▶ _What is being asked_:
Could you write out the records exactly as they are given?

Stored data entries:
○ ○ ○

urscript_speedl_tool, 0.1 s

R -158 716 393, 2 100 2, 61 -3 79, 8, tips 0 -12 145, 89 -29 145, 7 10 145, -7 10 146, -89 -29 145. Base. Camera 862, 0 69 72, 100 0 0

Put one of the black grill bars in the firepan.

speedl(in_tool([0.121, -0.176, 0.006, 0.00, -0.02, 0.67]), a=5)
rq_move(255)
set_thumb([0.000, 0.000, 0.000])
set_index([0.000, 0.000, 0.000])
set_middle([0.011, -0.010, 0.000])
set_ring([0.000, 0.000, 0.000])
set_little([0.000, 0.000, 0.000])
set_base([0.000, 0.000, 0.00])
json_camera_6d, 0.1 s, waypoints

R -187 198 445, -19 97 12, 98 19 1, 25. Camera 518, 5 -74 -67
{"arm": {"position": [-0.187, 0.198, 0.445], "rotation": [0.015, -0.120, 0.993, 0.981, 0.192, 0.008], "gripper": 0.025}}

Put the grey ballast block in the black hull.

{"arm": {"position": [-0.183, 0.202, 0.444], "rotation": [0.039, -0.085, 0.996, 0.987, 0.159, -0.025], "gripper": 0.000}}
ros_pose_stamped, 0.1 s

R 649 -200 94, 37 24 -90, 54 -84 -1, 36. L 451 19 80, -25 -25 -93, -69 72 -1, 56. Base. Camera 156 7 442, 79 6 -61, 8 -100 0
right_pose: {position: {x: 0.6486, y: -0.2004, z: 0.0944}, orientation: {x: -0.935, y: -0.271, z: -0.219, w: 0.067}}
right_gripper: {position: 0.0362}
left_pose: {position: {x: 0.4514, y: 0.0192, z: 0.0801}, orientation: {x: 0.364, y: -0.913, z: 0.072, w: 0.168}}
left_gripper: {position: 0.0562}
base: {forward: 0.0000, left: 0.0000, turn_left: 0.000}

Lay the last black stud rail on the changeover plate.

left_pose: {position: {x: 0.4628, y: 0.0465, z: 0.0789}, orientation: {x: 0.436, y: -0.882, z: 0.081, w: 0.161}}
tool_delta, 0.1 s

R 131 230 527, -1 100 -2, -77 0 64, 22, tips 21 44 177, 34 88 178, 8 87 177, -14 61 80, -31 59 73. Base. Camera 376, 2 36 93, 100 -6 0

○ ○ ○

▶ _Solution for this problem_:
urscript_speedl_tool, 0.1 s

R -158 716 393, 2 100 2, 61 -3 79, 8, tips 0 -12 145, 89 -29 145, 7 10 145, -7 10 146, -89 -29 145. Base. Camera 862, 0 69 72, 100 0 0

Put one of the black grill bars in the firepan.

speedl(in_tool([0.121, -0.176, 0.006, 0.00, -0.02, 0.67]), a=5)
rq_move(255)
set_thumb([0.000, 0.000, 0.000])
set_index([0.000, 0.000, 0.000])
set_middle([0.011, -0.010, 0.000])
set_ring([0.000, 0.000, 0.000])
set_little([0.000, 0.000, 0.000])
set_base([0.000, 0.000, 0.00])
json_camera_6d, 0.1 s, waypoints

R -187 198 445, -19 97 12, 98 19 1, 25. Camera 518, 5 -74 -67
{"arm": {"position": [-0.187, 0.198, 0.445], "rotation": [0.015, -0.120, 0.993, 0.981, 0.192, 0.008], "gripper": 0.025}}

Put the grey ballast block in the black hull.

{"arm": {"position": [-0.183, 0.202, 0.444], "rotation": [0.039, -0.085, 0.996, 0.987, 0.159, -0.025], "gripper": 0.000}}
ros_pose_stamped, 0.1 s

R 649 -200 94, 37 24 -90, 54 -84 -1, 36. L 451 19 80, -25 -25 -93, -69 72 -1, 56. Base. Camera 156 7 442, 79 6 -61, 8 -100 0
right_pose: {position: {x: 0.6486, y: -0.2004, z: 0.0944}, orientation: {x: -0.935, y: -0.271, z: -0.219, w: 0.067}}
right_gripper: {position: 0.0362}
left_pose: {position: {x: 0.4514, y: 0.0192, z: 0.0801}, orientation: {x: 0.364, y: -0.913, z: 0.072, w: 0.168}}
left_gripper: {position: 0.0562}
base: {forward: 0.0000, left: 0.0000, turn_left: 0.000}

Lay the last black stud rail on the changeover plate.

left_pose: {position: {x: 0.4628, y: 0.0465, z: 0.0789}, orientation: {x: 0.436, y: -0.882, z: 0.081, w: 0.161}}
tool_delta, 0.1 s

R 131 230 527, -1 100 -2, -77 0 64, 22, tips 21 44 177, 34 88 178, 8 87 177, -14 61 80, -31 59 73. Base. Camera 376, 2 36 93, 100 -6 0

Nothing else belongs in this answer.